A menos que algum ministro do Supremo Tribunal Federal (STF) o impeça, criando mais essa dificuldade à investigação, a influenciadora digital Martha Graeff será ouvida nesta segunda-feira (23), às 16h, na última sessão de oitivas da CPMI do INSS. Ex-noiva de Daniel Vorcaro, do Banco Master, ela depõe como testemunha e deve ser questionada sobre a identidade de pessoas “presentes no ambiente privado” do banqueiro e o contexto dessas interações.
O presidente da estatal Dataprev (Empresa de Tecnologia e Informações da Previdência Social), Rodrigo Assumpção, também deve prestar depoimento como testemunha nesta segunda e deve ser questionado sobre “falhas de governança e vulnerabilidades” que afetaram o funcionamento do INSS e podem ter favorecido o roubo bilionário a 9 milhões de aposentados e pensionistas. Ele foi convocado mediante aprovação de requerimentos dos senadores Carlos Viana (Podemos-MG), presidente da CPMI, e Marcos Rogério (PL-RO).
Citando o vazamento de credenciais internas, o autor do reuerimento de convocação, senador Marcos Rogério pediu esclarecimentos sobre as estratégias de segurança cibernética implementadas pela empresa, que gerencia dados de inscritos no INSS e em políticas sociais federais.
O requerimento para convite da ex-noiva de Vorcaro é do deputado Kim Kataguiri (União-SP), que classifica a influenciadora como “pessoa de extrema confiança” do ex-controlador do Master. Citando registros da investigação sobre o banqueiro, o deputado afirma que a influenciadora testemunhou ou recebeu informações sobre a rede de relacionamentos de Vorcaro, em especial com autoridades do Poder Judiciário. Martha Graeff também prestará depoimento na CPI do Crime Organizado do Senado nesta quarta-feira (25).

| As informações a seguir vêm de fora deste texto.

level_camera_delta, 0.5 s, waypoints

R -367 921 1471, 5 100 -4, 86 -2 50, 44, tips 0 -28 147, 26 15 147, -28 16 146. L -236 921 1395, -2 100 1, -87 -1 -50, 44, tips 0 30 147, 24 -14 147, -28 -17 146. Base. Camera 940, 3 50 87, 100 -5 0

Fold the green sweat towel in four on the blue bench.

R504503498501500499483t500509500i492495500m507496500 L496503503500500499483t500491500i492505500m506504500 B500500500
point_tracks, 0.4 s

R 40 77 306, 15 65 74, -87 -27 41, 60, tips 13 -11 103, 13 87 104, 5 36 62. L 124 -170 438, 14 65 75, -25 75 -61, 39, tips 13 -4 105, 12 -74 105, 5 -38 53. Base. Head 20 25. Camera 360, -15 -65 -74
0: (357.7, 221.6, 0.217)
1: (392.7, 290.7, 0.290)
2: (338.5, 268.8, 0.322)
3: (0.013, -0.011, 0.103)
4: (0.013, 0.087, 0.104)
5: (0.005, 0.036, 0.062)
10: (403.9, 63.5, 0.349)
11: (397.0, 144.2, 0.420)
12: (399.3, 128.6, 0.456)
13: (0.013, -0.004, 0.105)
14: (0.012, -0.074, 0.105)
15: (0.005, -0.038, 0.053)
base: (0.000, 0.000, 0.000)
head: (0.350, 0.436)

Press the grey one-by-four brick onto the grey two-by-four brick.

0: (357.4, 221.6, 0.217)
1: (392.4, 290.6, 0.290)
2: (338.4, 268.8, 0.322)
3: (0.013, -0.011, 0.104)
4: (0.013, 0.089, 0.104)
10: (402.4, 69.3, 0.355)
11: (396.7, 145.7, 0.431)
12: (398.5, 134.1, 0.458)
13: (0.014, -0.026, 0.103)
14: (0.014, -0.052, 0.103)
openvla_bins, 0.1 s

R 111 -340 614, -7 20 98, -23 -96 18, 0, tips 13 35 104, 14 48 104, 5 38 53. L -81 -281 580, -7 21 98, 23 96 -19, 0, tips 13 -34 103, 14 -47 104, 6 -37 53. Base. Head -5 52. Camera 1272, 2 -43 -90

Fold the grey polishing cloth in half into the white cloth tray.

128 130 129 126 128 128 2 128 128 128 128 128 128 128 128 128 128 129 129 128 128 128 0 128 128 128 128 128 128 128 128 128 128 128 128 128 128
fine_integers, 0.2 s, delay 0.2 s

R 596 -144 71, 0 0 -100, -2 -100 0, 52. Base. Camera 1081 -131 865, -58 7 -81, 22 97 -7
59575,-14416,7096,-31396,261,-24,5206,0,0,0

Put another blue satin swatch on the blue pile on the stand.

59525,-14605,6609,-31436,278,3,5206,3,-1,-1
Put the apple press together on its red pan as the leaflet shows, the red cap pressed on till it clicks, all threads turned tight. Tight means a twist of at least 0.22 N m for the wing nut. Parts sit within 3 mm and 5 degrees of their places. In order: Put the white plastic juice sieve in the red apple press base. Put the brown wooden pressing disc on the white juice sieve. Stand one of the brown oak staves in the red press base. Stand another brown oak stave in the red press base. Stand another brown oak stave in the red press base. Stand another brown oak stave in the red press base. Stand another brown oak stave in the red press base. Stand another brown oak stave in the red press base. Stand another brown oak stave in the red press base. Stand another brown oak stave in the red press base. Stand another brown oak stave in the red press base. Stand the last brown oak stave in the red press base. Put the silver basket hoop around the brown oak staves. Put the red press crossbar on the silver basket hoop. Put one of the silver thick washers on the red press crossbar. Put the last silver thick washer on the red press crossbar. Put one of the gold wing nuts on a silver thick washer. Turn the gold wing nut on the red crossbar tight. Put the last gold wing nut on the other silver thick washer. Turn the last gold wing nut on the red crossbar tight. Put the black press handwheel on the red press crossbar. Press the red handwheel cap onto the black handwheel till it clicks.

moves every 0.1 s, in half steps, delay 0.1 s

As participações de Graeff e Assumpção na CPMI do INSS concluem a agenda de depoimentos do colegiado. Carlos Viana declarou em 19 de março que, se não houver prorrogação do funcionamento, o deputado Alfredo Gaspar (União-AL) entregará seu relatório da forma como se encontra. O prazo final do colegiado é 28 de março. “Não havendo prorrogação, o relatório será lido na quarta, deixado aos parlamentares para avaliação e, na quinta-feira [26], nós votaremos o relatório já definitivo”, disse Viana à Agência Senado.